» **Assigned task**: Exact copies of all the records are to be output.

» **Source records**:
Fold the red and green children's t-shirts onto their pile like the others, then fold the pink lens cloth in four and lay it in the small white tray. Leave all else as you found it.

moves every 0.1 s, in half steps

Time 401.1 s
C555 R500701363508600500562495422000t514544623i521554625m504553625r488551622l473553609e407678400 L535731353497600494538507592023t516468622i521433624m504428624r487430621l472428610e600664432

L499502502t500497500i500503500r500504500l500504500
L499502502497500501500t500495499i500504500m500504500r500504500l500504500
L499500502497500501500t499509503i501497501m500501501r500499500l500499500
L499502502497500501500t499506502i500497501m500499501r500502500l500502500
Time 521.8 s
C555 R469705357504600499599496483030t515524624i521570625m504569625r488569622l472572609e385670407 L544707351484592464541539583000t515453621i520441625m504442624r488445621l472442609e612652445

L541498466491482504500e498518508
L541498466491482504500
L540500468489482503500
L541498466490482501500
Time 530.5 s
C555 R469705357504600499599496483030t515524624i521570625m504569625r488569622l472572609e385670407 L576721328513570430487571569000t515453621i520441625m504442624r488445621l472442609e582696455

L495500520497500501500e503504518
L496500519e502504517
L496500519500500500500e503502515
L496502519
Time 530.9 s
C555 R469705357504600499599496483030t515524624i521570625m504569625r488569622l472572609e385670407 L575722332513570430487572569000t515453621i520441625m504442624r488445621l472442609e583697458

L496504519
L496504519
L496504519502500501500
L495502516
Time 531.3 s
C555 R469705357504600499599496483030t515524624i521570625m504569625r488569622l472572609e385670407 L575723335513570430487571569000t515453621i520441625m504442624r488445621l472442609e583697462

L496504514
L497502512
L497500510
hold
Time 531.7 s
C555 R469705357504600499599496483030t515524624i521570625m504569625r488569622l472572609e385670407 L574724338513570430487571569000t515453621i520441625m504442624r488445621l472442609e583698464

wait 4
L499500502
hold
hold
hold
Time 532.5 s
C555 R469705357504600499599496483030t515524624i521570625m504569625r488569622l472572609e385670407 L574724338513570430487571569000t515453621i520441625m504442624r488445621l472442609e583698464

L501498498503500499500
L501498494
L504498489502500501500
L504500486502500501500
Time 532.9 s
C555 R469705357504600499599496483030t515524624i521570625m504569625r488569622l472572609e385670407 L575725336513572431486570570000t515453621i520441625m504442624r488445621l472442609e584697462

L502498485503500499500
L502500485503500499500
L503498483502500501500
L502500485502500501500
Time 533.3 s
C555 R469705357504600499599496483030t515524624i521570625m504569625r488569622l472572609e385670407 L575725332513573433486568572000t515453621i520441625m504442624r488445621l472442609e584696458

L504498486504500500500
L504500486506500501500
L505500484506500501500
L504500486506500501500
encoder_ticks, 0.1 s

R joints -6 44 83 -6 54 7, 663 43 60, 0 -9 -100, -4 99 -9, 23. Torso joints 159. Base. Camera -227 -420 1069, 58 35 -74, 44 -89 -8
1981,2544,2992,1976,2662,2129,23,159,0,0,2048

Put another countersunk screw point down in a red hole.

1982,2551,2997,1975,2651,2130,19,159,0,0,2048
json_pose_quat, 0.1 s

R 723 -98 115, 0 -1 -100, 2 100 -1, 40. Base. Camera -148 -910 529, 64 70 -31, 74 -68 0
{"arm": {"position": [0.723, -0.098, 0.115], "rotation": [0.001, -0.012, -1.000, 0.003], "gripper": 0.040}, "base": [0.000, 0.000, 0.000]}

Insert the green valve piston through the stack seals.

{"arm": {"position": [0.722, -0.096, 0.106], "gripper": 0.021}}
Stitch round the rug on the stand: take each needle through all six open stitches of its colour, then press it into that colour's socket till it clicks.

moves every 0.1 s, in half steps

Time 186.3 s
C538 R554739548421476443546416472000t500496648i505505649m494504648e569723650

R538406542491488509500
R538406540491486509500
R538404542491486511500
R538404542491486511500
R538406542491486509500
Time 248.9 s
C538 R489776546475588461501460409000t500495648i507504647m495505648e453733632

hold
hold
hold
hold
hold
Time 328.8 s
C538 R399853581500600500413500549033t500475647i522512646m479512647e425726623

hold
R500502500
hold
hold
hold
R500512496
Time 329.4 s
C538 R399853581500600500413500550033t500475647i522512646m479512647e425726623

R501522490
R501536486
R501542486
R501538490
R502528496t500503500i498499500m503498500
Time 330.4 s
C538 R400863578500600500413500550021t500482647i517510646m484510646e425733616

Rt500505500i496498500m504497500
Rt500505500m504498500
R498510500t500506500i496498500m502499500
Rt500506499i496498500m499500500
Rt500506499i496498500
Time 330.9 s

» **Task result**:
Fold the red and green children's t-shirts onto their pile like the others, then fold the pink lens cloth in four and lay it in the small white tray. Leave all else as you found it.

moves every 0.1 s, in half steps

Time 401.1 s
C555 R500701363508600500562495422000t514544623i521554625m504553625r488551622l473553609e407678400 L535731353497600494538507592023t516468622i521433624m504428624r487430621l472428610e600664432

L499502502t500497500i500503500r500504500l500504500
L499502502497500501500t500495499i500504500m500504500r500504500l500504500
L499500502497500501500t499509503i501497501m500501501r500499500l500499500
L499502502497500501500t499506502i500497501m500499501r500502500l500502500
Time 521.8 s
C555 R469705357504600499599496483030t515524624i521570625m504569625r488569622l472572609e385670407 L544707351484592464541539583000t515453621i520441625m504442624r488445621l472442609e612652445

L541498466491482504500e498518508
L541498466491482504500
L540500468489482503500
L541498466490482501500
Time 530.5 s
C555 R469705357504600499599496483030t515524624i521570625m504569625r488569622l472572609e385670407 L576721328513570430487571569000t515453621i520441625m504442624r488445621l472442609e582696455

L495500520497500501500e503504518
L496500519e502504517
L496500519500500500500e503502515
L496502519
Time 530.9 s
C555 R469705357504600499599496483030t515524624i521570625m504569625r488569622l472572609e385670407 L575722332513570430487572569000t515453621i520441625m504442624r488445621l472442609e583697458

L496504519
L496504519
L496504519502500501500
L495502516
Time 531.3 s
C555 R469705357504600499599496483030t515524624i521570625m504569625r488569622l472572609e385670407 L575723335513570430487571569000t515453621i520441625m504442624r488445621l472442609e583697462

L496504514
L497502512
L497500510
hold
Time 531.7 s
C555 R469705357504600499599496483030t515524624i521570625m504569625r488569622l472572609e385670407 L574724338513570430487571569000t515453621i520441625m504442624r488445621l472442609e583698464

wait 4
L499500502
hold
hold
hold
Time 532.5 s
C555 R469705357504600499599496483030t515524624i521570625m504569625r488569622l472572609e385670407 L574724338513570430487571569000t515453621i520441625m504442624r488445621l472442609e583698464

L501498498503500499500
L501498494
L504498489502500501500
L504500486502500501500
Time 532.9 s
C555 R469705357504600499599496483030t515524624i521570625m504569625r488569622l472572609e385670407 L575725336513572431486570570000t515453621i520441625m504442624r488445621l472442609e584697462

L502498485503500499500
L502500485503500499500
L503498483502500501500
L502500485502500501500
Time 533.3 s
C555 R469705357504600499599496483030t515524624i521570625m504569625r488569622l472572609e385670407 L575725332513573433486568572000t515453621i520441625m504442624r488445621l472442609e584696458

L504498486504500500500
L504500486506500501500
L505500484506500501500
L504500486506500501500
encoder_ticks, 0.1 s

R joints -6 44 83 -6 54 7, 663 43 60, 0 -9 -100, -4 99 -9, 23. Torso joints 159. Base. Camera -227 -420 1069, 58 35 -74, 44 -89 -8
1981,2544,2992,1976,2662,2129,23,159,0,0,2048

Put another countersunk screw point down in a red hole.

1982,2551,2997,1975,2651,2130,19,159,0,0,2048
json_pose_quat, 0.1 s

R 723 -98 115, 0 -1 -100, 2 100 -1, 40. Base. Camera -148 -910 529, 64 70 -31, 74 -68 0
{"arm": {"position": [0.723, -0.098, 0.115], "rotation": [0.001, -0.012, -1.000, 0.003], "gripper": 0.040}, "base": [0.000, 0.000, 0.000]}

Insert the green valve piston through the stack seals.

{"arm": {"position": [0.722, -0.096, 0.106], "gripper": 0.021}}
Stitch round the rug on the stand: take each needle through all six open stitches of its colour, then press it into that colour's socket till it clicks.

moves every 0.1 s, in half steps

Time 186.3 s
C538 R554739548421476443546416472000t500496648i505505649m494504648e569723650

R538406542491488509500
R538406540491486509500
R538404542491486511500
R538404542491486511500
R538406542491486509500
Time 248.9 s
C538 R489776546475588461501460409000t500495648i507504647m495505648e453733632

hold
hold
hold
hold
hold
Time 328.8 s
C538 R399853581500600500413500549033t500475647i522512646m479512647e425726623

hold
R500502500
hold
hold
hold
R500512496
Time 329.4 s
C538 R399853581500600500413500550033t500475647i522512646m479512647e425726623

R501522490
R501536486
R501542486
R501538490
R502528496t500503500i498499500m503498500
Time 330.4 s
C538 R400863578500600500413500550021t500482647i517510646m484510646e425733616

Rt500505500i496498500m504497500
Rt500505500m504498500
R498510500t500506500i496498500m502499500
Rt500506499i496498500m499500500
Rt500506499i496498500
Time 330.9 s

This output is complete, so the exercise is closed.